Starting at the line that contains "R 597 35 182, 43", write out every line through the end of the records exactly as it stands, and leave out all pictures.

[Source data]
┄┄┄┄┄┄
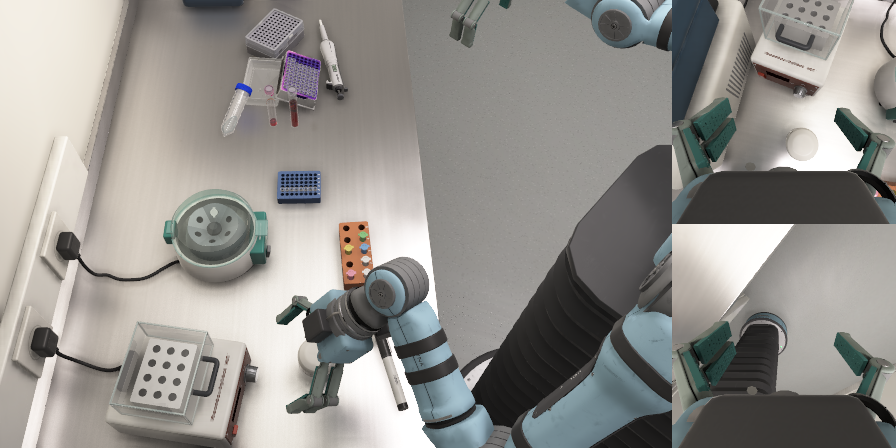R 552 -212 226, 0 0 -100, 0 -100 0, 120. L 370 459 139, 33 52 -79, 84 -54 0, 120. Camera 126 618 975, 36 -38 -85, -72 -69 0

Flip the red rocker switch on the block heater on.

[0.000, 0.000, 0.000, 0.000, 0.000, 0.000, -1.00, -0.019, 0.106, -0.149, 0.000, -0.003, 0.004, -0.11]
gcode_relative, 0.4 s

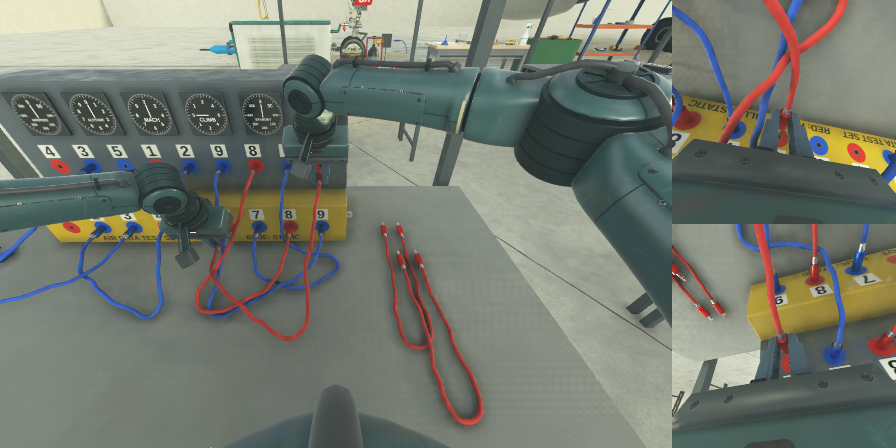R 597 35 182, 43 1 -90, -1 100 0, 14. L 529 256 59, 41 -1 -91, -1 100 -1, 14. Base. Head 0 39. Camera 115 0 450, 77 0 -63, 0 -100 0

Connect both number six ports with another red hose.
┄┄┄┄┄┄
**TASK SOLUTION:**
R 597 35 182, 43 1 -90, -1 100 0, 14. L 529 256 59, 41 -1 -91, -1 100 -1, 14. Base. Head 0 39. Camera 115 0 450, 77 0 -63, 0 -100 0

Connect both number six ports with another red hose.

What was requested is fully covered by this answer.